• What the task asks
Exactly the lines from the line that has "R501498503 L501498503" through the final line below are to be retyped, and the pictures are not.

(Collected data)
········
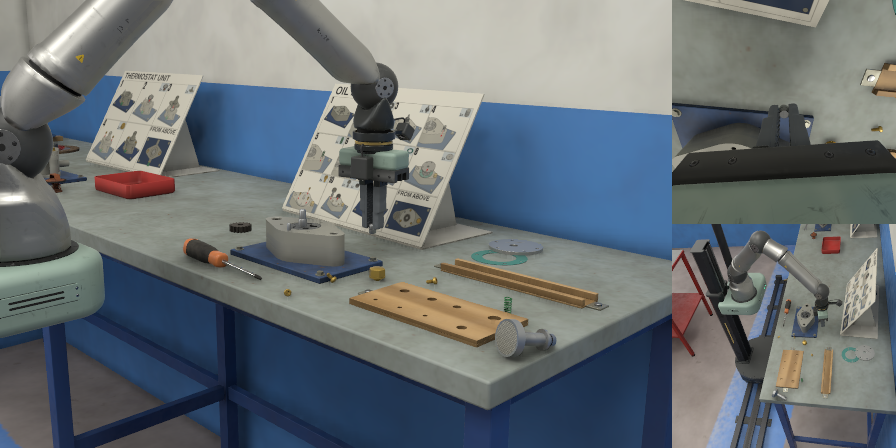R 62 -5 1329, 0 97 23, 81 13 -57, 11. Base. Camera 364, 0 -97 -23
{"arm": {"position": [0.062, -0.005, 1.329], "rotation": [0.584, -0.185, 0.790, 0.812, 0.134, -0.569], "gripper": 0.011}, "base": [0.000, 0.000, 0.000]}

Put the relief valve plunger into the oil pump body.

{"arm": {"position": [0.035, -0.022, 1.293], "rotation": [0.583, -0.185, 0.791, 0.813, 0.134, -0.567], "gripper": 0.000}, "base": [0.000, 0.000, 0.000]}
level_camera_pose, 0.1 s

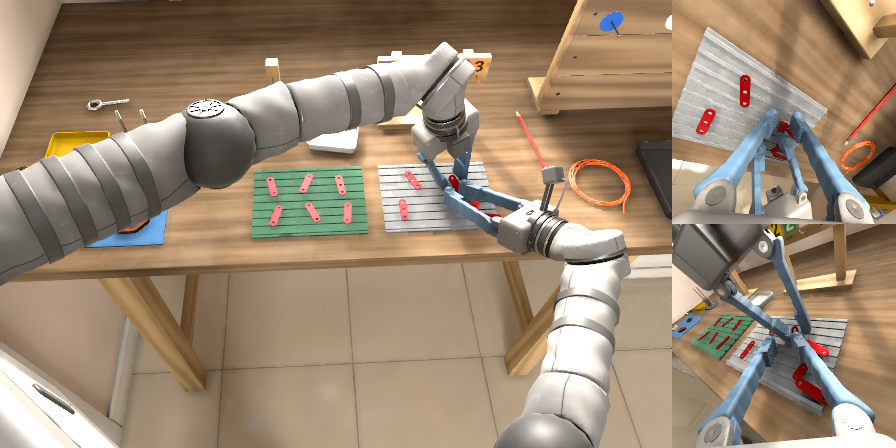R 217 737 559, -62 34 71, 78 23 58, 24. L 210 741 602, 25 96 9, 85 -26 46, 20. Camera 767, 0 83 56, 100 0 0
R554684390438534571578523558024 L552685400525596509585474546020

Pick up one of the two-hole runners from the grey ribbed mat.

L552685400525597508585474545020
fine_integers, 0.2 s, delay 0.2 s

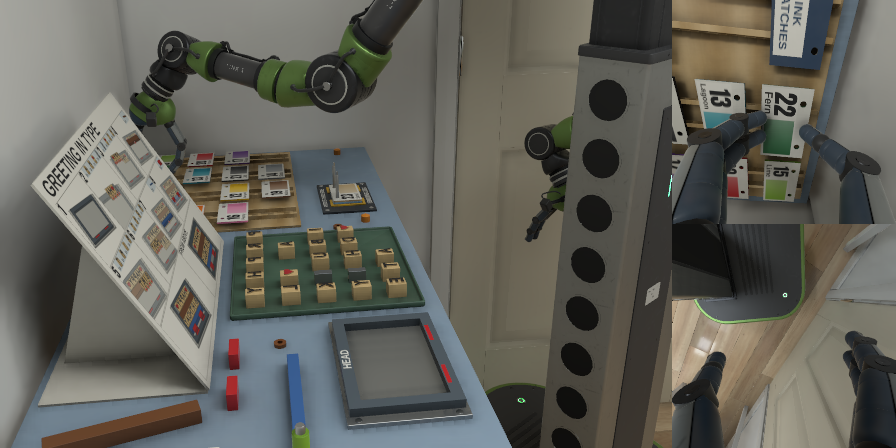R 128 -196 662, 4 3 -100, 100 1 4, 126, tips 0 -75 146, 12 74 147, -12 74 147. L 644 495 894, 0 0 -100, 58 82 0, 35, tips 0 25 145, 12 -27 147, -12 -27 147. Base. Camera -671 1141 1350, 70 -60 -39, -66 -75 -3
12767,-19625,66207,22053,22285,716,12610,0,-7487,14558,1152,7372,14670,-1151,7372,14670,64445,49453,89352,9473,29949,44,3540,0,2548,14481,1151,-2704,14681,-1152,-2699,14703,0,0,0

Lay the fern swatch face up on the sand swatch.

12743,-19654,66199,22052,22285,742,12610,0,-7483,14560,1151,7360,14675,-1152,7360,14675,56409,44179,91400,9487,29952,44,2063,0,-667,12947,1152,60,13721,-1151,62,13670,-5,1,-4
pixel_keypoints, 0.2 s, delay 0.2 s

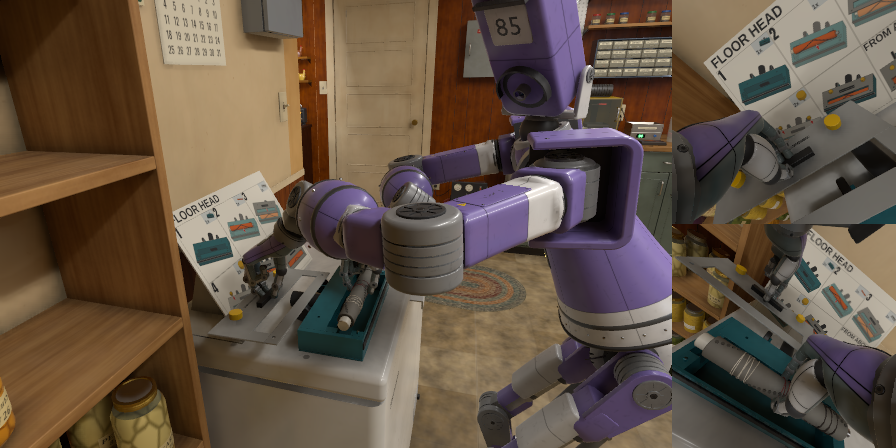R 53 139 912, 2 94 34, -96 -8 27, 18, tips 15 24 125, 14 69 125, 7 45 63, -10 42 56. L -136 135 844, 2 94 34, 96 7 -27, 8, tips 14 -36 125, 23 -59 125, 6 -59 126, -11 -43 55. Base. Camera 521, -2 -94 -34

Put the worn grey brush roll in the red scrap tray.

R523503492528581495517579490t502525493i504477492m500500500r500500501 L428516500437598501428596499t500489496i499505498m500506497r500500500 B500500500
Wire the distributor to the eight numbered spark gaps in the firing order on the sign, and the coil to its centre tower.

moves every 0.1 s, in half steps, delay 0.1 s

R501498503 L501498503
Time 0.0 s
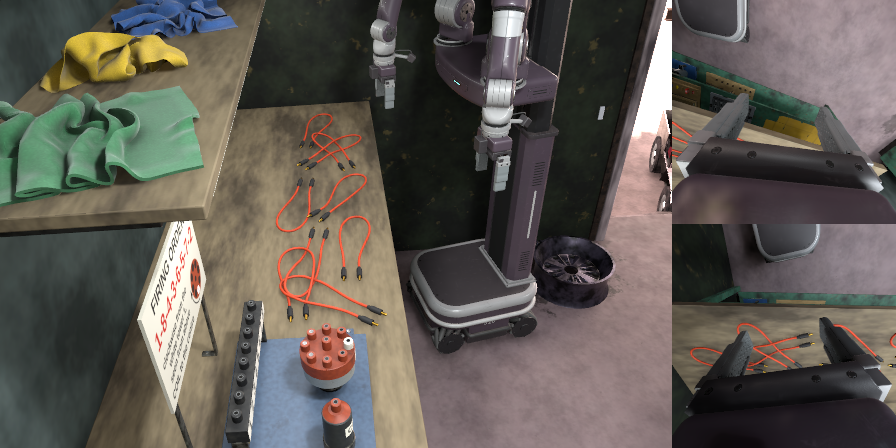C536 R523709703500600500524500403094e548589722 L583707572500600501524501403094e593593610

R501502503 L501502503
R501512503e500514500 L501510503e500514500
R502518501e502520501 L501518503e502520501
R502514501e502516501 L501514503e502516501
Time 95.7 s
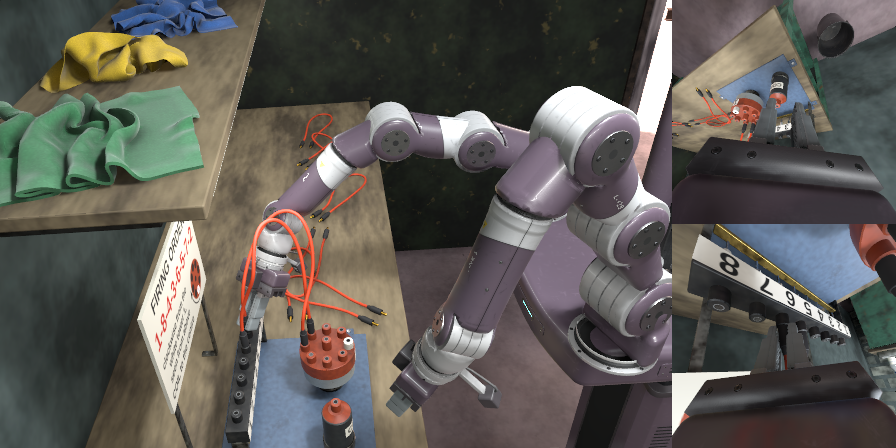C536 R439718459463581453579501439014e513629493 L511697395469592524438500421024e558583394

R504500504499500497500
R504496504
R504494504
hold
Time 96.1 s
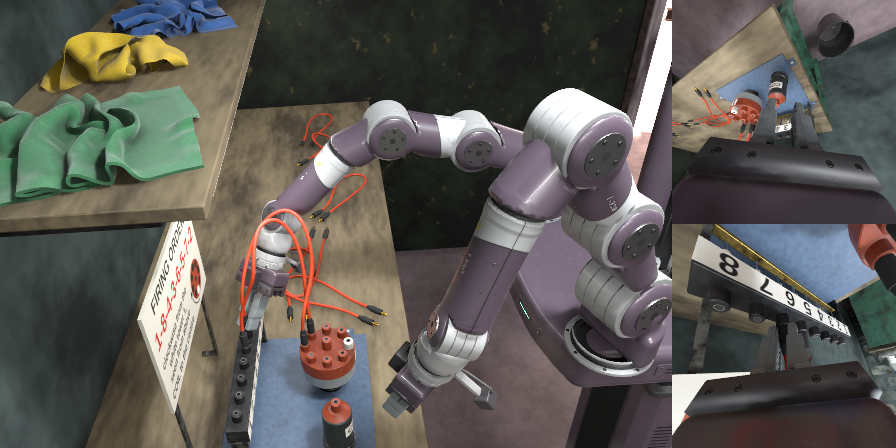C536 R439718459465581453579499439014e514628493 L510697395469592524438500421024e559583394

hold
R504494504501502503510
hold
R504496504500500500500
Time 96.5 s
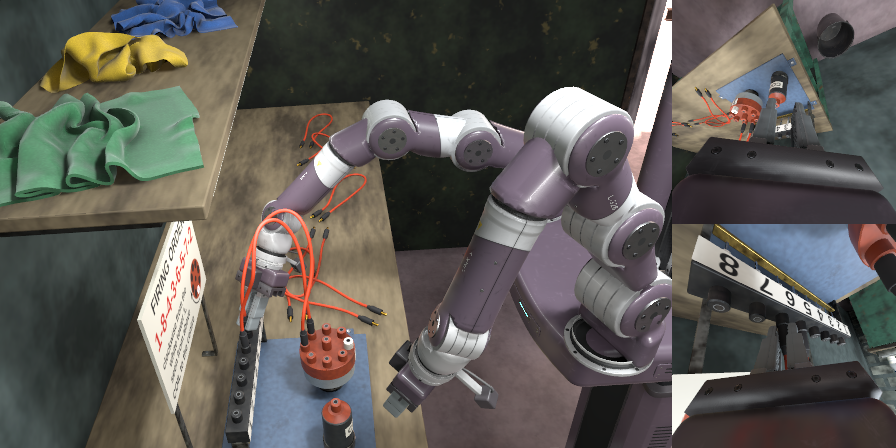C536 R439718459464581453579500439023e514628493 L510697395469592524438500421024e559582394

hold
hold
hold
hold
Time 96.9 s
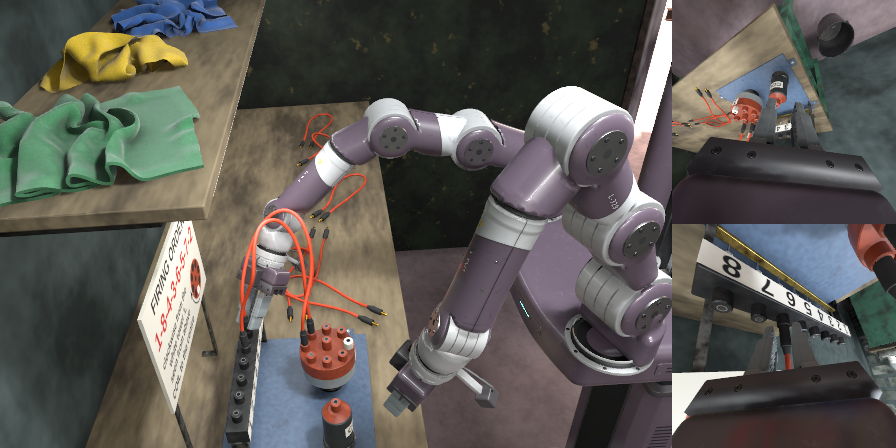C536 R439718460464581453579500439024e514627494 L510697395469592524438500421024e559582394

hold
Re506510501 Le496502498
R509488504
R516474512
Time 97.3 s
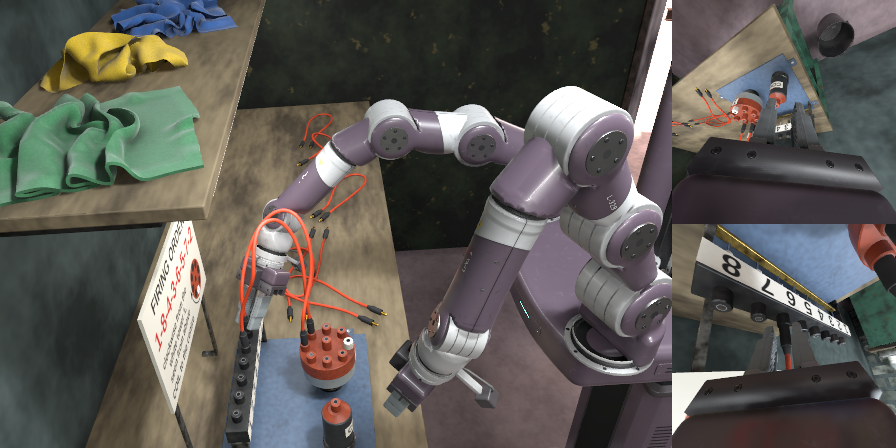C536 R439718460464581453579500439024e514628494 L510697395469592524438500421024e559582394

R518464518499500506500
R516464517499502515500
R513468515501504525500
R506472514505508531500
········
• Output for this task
R501498503 L501498503
Time 0.0 s
C536 R523709703500600500524500403094e548589722 L583707572500600501524501403094e593593610

R501502503 L501502503
R501512503e500514500 L501510503e500514500
R502518501e502520501 L501518503e502520501
R502514501e502516501 L501514503e502516501
Time 95.7 s
C536 R439718459463581453579501439014e513629493 L511697395469592524438500421024e558583394

R504500504499500497500
R504496504
R504494504
hold
Time 96.1 s
C536 R439718459465581453579499439014e514628493 L510697395469592524438500421024e559583394

hold
R504494504501502503510
hold
R504496504500500500500
Time 96.5 s
C536 R439718459464581453579500439023e514628493 L510697395469592524438500421024e559582394

hold
hold
hold
hold
Time 96.9 s
C536 R439718460464581453579500439024e514627494 L510697395469592524438500421024e559582394

hold
Re506510501 Le496502498
R509488504
R516474512
Time 97.3 s
C536 R439718460464581453579500439024e514628494 L510697395469592524438500421024e559582394

R518464518499500506500
R516464517499502515500
R513468515501504525500
R506472514505508531500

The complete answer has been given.